Important Assets Not Calculated In Your Net Worth
On paper, your net worth is one of the easiest calculations you can make. First, add up all your assets. Then, add up all your debt. Subtract the debt total from your asset total and that equates to your net worth. It’s a number you should know, or at least be able to estimate, and it’s good to check it every year. But there’s a lot that isn’t factored into your net worth that can mean quite a lot, and it’s important to take that into consideration. These things may seem to fall into one category or the other, but perspective can make all the difference!
Your education increases your net worth, even though it may not look like it. Very few investments offer the rate of return that continuing education does. Folks with a college degree earn on average about twice as much as those with just a high school diploma over the course of their lifetimes. Unfortunately, your future earning potential doesn’t show up on your net worth, but your student debt does. If you’re trying to decide whether to go back to school or maybe take a few extra classes, the cost may seem intimidating since there’s no immediate benefit, but don’t let that dictate your decision!
Your kids can bring down net worth, while raising quality of life. Let’s face it: kids are expensive. The Department of Agriculture estimates that raising a child born this year to the age of 18 will cost about $250,000. But with tuition prices skyrocketing and kids staying at home longer than they have historically, the actual figure of raising children today gets much higher, much faster. In your net worth, this is only reflected as a constant drain on your savings: a net negative. Of course, it’s probably obvious to you the benefit your children bring to your life, but it might also be helpful to do some creative forward-thinking, like investing in a 529 plan, to keep the financial burden from becoming overwhelming.

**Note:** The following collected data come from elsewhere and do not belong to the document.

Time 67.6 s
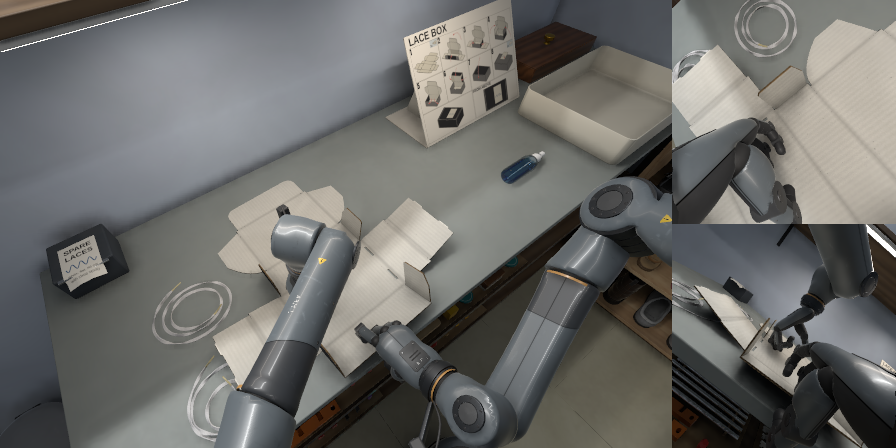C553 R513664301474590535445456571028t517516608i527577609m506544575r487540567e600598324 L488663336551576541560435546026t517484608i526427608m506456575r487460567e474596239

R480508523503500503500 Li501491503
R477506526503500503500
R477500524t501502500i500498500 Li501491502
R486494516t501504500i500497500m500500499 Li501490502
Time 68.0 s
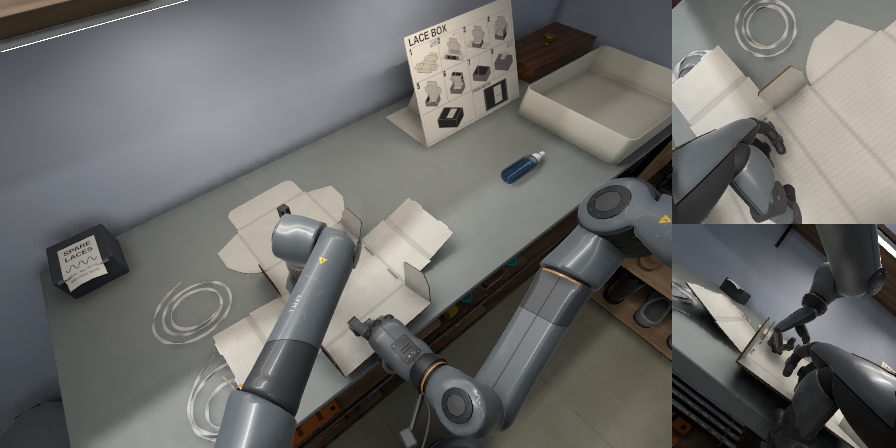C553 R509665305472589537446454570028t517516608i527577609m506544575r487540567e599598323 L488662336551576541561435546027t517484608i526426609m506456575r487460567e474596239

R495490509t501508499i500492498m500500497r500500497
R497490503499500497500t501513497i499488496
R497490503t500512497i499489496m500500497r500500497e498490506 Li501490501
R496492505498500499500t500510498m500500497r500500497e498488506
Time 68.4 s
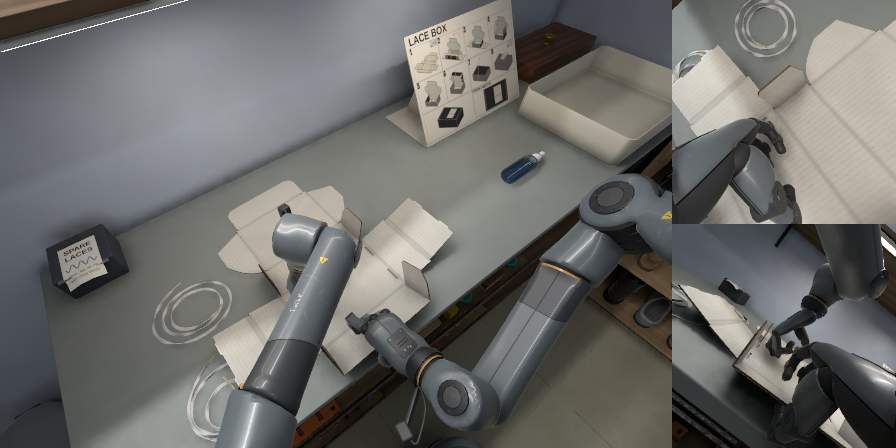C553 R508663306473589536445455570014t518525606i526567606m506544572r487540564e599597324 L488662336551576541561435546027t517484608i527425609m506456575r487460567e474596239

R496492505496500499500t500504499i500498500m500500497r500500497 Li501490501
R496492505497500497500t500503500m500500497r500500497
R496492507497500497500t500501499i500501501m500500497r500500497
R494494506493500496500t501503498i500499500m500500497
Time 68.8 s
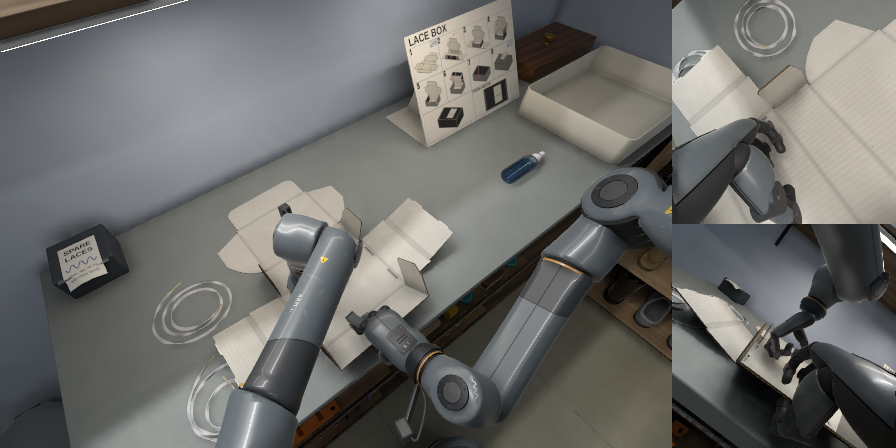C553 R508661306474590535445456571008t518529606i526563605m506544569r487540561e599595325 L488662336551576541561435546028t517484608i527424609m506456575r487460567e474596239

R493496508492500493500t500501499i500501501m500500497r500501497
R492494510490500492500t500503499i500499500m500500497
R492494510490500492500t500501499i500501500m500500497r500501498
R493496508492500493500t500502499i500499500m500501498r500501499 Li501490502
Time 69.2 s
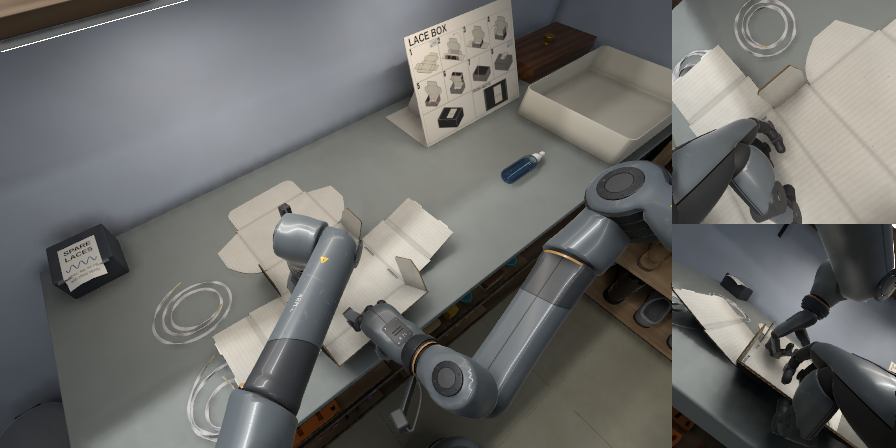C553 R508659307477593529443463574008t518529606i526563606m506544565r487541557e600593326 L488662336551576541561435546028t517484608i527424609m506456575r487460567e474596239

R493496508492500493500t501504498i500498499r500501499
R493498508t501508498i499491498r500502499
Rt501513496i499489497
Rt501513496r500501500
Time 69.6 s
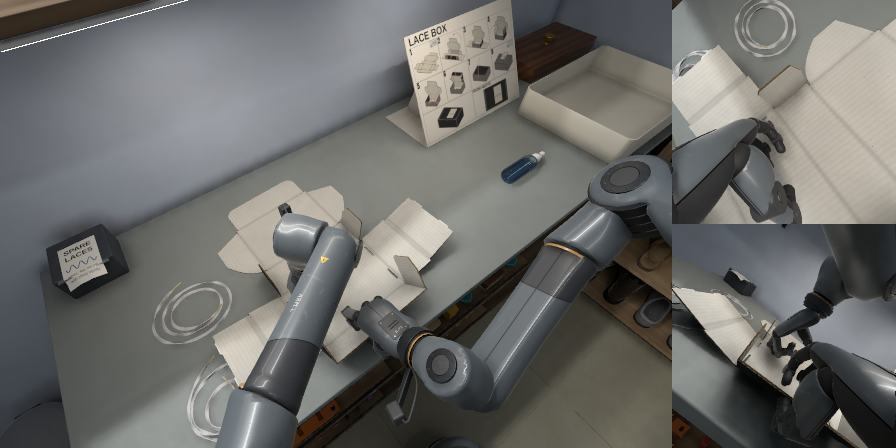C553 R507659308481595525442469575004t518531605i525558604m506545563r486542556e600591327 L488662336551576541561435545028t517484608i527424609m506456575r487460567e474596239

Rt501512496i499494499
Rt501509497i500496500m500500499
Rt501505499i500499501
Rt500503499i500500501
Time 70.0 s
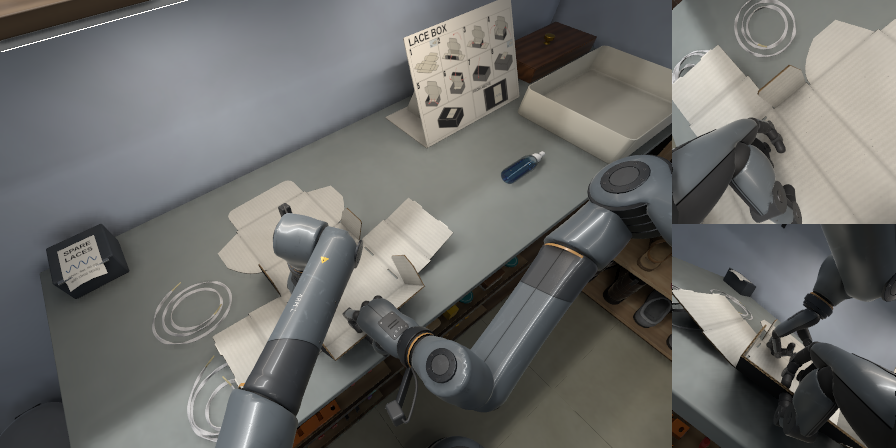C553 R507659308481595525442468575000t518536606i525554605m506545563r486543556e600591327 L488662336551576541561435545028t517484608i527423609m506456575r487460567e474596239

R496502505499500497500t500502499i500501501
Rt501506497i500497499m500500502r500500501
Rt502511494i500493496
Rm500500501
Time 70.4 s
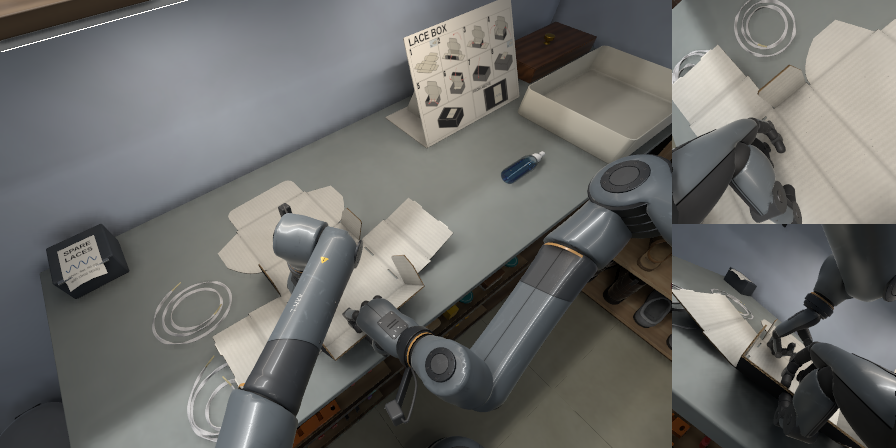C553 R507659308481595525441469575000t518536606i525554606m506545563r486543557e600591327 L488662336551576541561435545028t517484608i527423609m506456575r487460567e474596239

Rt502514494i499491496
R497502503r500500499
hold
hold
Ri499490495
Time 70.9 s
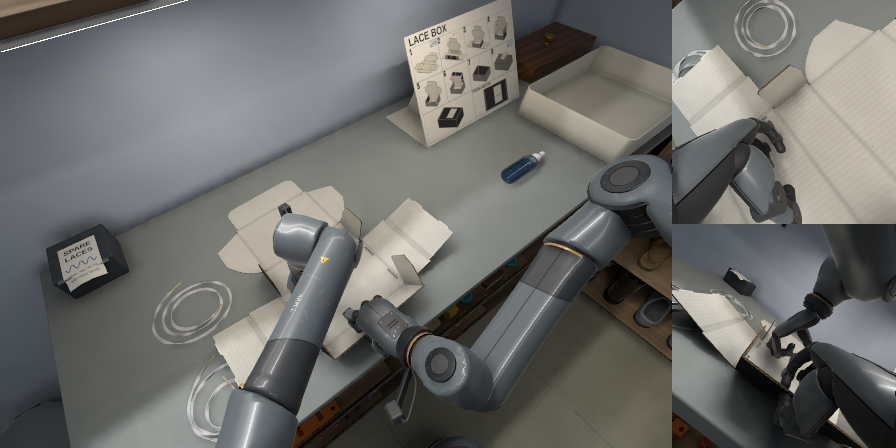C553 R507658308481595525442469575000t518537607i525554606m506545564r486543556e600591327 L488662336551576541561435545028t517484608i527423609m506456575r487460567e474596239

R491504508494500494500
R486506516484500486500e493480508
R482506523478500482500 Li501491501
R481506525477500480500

Your home is your biggest investment, but doesn’t always show that in your net worth. Owning a home is a tricky thing when it comes to net worth; not only is it often your biggest asset, it’s often your biggest liability, too. When you’re early on in your mortgage, it may be frustrating when you see very little equity in your home, and maybe even a negative net worth. Just remember: even if you hadn’t purchased a house and instead continued to rent, that monthly payment would be out of your pocket anyway. Plus, it won’t be too long before the scale tips forward and your home starts to benefit your net worth as a whole!